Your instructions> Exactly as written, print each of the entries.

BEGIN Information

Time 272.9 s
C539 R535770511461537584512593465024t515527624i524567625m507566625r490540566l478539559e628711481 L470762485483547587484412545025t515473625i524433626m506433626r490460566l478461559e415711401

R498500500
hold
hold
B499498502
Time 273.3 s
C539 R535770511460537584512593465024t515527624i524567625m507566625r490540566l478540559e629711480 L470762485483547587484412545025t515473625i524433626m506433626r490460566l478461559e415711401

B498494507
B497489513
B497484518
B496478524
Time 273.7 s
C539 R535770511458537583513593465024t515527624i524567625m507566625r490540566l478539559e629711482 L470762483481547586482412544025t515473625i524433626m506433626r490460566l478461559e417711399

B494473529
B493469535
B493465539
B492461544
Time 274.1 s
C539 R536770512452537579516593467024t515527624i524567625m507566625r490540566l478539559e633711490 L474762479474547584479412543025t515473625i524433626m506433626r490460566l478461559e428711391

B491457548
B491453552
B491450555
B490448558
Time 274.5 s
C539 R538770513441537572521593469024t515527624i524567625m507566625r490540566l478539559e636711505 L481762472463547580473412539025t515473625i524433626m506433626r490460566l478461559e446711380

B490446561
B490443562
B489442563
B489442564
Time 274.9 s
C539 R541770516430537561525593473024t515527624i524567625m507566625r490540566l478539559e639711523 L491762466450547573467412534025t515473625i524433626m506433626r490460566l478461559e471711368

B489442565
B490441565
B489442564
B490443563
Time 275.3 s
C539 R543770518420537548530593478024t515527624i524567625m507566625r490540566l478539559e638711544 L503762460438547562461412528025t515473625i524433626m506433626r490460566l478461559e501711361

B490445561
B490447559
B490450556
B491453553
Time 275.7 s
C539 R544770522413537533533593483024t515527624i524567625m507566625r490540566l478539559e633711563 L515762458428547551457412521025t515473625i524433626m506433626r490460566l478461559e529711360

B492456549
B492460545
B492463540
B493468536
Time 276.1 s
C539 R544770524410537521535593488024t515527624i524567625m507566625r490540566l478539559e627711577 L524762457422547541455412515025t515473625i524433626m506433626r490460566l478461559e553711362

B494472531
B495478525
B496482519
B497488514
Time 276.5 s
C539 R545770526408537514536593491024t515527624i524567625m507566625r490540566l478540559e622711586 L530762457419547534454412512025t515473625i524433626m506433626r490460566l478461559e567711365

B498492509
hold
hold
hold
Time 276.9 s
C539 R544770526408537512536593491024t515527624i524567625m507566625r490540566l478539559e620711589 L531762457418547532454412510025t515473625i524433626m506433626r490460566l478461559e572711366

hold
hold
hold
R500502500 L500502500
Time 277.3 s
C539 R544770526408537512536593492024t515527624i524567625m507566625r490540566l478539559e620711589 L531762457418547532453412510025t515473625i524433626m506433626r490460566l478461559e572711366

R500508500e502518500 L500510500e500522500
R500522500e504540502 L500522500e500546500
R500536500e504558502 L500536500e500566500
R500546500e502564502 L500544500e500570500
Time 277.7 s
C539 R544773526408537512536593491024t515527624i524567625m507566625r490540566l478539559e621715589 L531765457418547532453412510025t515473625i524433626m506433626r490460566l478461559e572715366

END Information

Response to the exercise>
Time 272.9 s
C539 R535770511461537584512593465024t515527624i524567625m507566625r490540566l478539559e628711481 L470762485483547587484412545025t515473625i524433626m506433626r490460566l478461559e415711401

R498500500
hold
hold
B499498502
Time 273.3 s
C539 R535770511460537584512593465024t515527624i524567625m507566625r490540566l478540559e629711480 L470762485483547587484412545025t515473625i524433626m506433626r490460566l478461559e415711401

B498494507
B497489513
B497484518
B496478524
Time 273.7 s
C539 R535770511458537583513593465024t515527624i524567625m507566625r490540566l478539559e629711482 L470762483481547586482412544025t515473625i524433626m506433626r490460566l478461559e417711399

B494473529
B493469535
B493465539
B492461544
Time 274.1 s
C539 R536770512452537579516593467024t515527624i524567625m507566625r490540566l478539559e633711490 L474762479474547584479412543025t515473625i524433626m506433626r490460566l478461559e428711391

B491457548
B491453552
B491450555
B490448558
Time 274.5 s
C539 R538770513441537572521593469024t515527624i524567625m507566625r490540566l478539559e636711505 L481762472463547580473412539025t515473625i524433626m506433626r490460566l478461559e446711380

B490446561
B490443562
B489442563
B489442564
Time 274.9 s
C539 R541770516430537561525593473024t515527624i524567625m507566625r490540566l478539559e639711523 L491762466450547573467412534025t515473625i524433626m506433626r490460566l478461559e471711368

B489442565
B490441565
B489442564
B490443563
Time 275.3 s
C539 R543770518420537548530593478024t515527624i524567625m507566625r490540566l478539559e638711544 L503762460438547562461412528025t515473625i524433626m506433626r490460566l478461559e501711361

B490445561
B490447559
B490450556
B491453553
Time 275.7 s
C539 R544770522413537533533593483024t515527624i524567625m507566625r490540566l478539559e633711563 L515762458428547551457412521025t515473625i524433626m506433626r490460566l478461559e529711360

B492456549
B492460545
B492463540
B493468536
Time 276.1 s
C539 R544770524410537521535593488024t515527624i524567625m507566625r490540566l478539559e627711577 L524762457422547541455412515025t515473625i524433626m506433626r490460566l478461559e553711362

B494472531
B495478525
B496482519
B497488514
Time 276.5 s
C539 R545770526408537514536593491024t515527624i524567625m507566625r490540566l478540559e622711586 L530762457419547534454412512025t515473625i524433626m506433626r490460566l478461559e567711365

B498492509
hold
hold
hold
Time 276.9 s
C539 R544770526408537512536593491024t515527624i524567625m507566625r490540566l478539559e620711589 L531762457418547532454412510025t515473625i524433626m506433626r490460566l478461559e572711366

hold
hold
hold
R500502500 L500502500
Time 277.3 s
C539 R544770526408537512536593492024t515527624i524567625m507566625r490540566l478539559e620711589 L531762457418547532453412510025t515473625i524433626m506433626r490460566l478461559e572711366

R500508500e502518500 L500510500e500522500
R500522500e504540502 L500522500e500546500
R500536500e504558502 L500536500e500566500
R500546500e502564502 L500544500e500570500
Time 277.7 s
C539 R544773526408537512536593491024t515527624i524567625m507566625r490540566l478539559e621715589 L531765457418547532453412510025t515473625i524433626m506433626r490460566l478461559e572715366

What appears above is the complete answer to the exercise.